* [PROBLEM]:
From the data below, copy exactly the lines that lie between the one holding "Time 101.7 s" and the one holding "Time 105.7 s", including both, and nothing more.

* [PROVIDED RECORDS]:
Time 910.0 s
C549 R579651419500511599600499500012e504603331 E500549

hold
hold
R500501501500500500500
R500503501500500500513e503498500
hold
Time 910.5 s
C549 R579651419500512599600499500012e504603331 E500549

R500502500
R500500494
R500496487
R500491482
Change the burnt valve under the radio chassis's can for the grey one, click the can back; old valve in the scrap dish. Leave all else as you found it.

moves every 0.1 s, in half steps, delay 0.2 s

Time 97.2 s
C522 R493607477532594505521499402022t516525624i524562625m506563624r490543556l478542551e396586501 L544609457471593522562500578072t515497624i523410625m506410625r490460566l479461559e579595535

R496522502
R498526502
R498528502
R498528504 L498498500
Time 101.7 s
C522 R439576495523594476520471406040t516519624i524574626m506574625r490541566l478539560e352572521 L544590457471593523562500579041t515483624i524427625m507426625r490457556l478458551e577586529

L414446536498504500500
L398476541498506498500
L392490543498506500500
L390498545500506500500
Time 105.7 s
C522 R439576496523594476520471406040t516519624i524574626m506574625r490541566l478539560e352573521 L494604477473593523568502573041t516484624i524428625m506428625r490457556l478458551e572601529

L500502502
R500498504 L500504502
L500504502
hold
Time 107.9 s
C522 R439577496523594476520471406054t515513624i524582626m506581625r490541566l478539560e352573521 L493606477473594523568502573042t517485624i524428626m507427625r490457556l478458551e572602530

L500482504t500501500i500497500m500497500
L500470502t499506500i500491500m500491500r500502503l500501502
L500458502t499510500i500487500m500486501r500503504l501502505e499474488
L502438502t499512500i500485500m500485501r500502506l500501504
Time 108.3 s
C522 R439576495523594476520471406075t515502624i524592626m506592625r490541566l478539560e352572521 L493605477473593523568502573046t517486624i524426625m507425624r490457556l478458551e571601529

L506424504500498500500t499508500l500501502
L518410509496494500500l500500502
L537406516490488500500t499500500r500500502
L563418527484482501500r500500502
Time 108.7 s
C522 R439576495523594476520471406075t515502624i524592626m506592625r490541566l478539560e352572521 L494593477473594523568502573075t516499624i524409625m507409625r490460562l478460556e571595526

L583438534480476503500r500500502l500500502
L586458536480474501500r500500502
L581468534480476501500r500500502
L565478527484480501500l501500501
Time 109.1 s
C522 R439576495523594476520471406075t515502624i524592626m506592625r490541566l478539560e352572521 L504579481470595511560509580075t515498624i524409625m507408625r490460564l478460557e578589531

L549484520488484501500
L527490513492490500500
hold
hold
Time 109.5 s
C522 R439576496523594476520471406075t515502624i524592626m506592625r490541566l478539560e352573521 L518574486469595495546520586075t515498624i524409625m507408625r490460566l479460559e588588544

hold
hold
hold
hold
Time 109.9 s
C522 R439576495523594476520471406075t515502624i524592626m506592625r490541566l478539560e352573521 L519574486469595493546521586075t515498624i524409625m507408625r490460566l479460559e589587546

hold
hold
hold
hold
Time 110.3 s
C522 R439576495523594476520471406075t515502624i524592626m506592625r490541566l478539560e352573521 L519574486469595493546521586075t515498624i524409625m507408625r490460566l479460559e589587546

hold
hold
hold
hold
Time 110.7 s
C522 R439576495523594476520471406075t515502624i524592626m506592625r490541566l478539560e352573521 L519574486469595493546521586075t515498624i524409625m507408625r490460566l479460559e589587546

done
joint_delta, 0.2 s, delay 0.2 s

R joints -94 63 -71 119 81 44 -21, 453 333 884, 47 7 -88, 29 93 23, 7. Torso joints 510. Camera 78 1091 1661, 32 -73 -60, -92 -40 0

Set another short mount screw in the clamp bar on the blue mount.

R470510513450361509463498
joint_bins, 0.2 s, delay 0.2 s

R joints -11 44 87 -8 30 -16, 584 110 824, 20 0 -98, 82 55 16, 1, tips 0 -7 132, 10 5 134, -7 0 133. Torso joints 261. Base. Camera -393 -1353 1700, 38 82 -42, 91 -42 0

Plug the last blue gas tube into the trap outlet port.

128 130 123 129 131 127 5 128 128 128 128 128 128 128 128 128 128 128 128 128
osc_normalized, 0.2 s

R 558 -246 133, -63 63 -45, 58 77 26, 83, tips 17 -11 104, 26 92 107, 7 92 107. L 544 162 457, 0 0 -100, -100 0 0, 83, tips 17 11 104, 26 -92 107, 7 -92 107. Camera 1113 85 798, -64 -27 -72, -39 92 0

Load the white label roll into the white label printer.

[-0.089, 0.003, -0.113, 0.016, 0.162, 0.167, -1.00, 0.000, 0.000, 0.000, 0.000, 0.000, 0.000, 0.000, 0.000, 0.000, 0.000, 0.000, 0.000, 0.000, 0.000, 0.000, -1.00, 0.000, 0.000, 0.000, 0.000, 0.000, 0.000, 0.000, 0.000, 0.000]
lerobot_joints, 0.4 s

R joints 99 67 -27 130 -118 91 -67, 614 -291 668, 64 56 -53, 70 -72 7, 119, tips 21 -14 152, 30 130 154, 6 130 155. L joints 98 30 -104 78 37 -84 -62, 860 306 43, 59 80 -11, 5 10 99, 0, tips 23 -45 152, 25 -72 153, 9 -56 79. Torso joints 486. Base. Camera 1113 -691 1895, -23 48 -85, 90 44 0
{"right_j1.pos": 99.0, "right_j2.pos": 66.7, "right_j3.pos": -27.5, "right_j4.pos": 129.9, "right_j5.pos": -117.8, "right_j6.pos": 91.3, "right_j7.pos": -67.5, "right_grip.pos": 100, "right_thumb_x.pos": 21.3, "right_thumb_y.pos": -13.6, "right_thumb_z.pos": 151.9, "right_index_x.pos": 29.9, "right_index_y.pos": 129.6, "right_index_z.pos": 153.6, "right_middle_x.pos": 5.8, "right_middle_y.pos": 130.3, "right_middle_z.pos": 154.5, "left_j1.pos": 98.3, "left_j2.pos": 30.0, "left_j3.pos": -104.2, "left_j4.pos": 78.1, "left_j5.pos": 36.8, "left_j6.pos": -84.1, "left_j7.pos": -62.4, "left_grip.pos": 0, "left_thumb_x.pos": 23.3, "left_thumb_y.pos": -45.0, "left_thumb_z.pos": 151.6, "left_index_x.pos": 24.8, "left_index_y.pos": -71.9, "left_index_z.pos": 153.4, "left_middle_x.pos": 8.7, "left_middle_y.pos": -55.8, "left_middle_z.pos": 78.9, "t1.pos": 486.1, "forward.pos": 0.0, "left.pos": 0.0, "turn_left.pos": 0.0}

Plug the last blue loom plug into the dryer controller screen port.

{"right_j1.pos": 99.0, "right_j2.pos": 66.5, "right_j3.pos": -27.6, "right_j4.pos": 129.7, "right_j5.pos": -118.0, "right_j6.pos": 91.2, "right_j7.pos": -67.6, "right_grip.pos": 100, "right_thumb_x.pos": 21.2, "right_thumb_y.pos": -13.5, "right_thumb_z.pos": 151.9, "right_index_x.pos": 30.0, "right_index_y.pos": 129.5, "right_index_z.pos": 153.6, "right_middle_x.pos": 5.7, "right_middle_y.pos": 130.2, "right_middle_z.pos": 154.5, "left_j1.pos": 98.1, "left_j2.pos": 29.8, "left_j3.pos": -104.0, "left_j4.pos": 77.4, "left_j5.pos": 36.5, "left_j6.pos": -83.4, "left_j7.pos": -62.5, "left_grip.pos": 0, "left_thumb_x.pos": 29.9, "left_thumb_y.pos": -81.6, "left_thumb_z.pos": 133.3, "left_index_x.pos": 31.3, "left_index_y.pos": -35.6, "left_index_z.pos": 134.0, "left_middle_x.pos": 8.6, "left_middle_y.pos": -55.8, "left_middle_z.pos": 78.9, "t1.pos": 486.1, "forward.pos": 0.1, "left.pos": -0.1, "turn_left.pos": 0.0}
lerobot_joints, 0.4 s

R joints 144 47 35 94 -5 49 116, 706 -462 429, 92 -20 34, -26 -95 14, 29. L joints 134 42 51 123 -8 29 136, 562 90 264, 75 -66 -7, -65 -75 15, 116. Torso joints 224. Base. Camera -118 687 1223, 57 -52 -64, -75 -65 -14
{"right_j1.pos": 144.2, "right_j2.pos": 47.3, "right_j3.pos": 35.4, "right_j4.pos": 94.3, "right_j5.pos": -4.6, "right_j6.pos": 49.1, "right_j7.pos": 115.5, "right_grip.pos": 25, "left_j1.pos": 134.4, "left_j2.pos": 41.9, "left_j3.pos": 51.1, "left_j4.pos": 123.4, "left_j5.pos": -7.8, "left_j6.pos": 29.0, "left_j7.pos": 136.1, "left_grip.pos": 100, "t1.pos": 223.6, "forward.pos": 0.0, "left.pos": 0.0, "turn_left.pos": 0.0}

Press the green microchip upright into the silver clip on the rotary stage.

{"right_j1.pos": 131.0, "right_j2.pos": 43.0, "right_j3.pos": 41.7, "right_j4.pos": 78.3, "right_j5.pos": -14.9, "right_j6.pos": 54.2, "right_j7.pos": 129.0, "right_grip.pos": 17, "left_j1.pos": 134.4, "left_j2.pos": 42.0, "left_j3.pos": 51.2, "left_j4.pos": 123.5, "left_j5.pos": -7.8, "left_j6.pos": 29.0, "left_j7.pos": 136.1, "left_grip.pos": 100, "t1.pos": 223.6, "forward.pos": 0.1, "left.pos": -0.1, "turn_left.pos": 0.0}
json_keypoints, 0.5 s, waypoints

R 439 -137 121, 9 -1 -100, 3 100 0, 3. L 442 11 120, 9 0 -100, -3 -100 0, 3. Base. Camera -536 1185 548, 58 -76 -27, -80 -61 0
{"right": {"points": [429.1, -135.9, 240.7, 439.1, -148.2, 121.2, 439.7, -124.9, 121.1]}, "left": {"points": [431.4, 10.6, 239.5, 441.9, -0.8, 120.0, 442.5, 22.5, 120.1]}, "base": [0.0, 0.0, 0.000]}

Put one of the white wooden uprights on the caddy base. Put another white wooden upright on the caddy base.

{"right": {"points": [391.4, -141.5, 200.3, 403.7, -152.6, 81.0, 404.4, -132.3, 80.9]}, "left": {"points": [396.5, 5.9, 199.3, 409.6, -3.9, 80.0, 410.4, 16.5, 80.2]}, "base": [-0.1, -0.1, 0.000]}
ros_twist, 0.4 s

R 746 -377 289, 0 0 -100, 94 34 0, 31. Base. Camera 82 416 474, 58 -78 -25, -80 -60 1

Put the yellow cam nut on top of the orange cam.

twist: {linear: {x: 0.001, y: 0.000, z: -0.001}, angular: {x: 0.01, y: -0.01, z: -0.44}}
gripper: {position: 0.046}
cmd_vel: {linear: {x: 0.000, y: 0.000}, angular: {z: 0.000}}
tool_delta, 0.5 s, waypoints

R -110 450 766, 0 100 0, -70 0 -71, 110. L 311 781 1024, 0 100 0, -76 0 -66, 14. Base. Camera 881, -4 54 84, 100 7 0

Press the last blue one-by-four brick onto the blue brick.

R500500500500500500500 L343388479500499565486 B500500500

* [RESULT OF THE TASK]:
Time 101.7 s
C522 R439576495523594476520471406040t516519624i524574626m506574625r490541566l478539560e352572521 L544590457471593523562500579041t515483624i524427625m507426625r490457556l478458551e577586529

L414446536498504500500
L398476541498506498500
L392490543498506500500
L390498545500506500500
Time 105.7 s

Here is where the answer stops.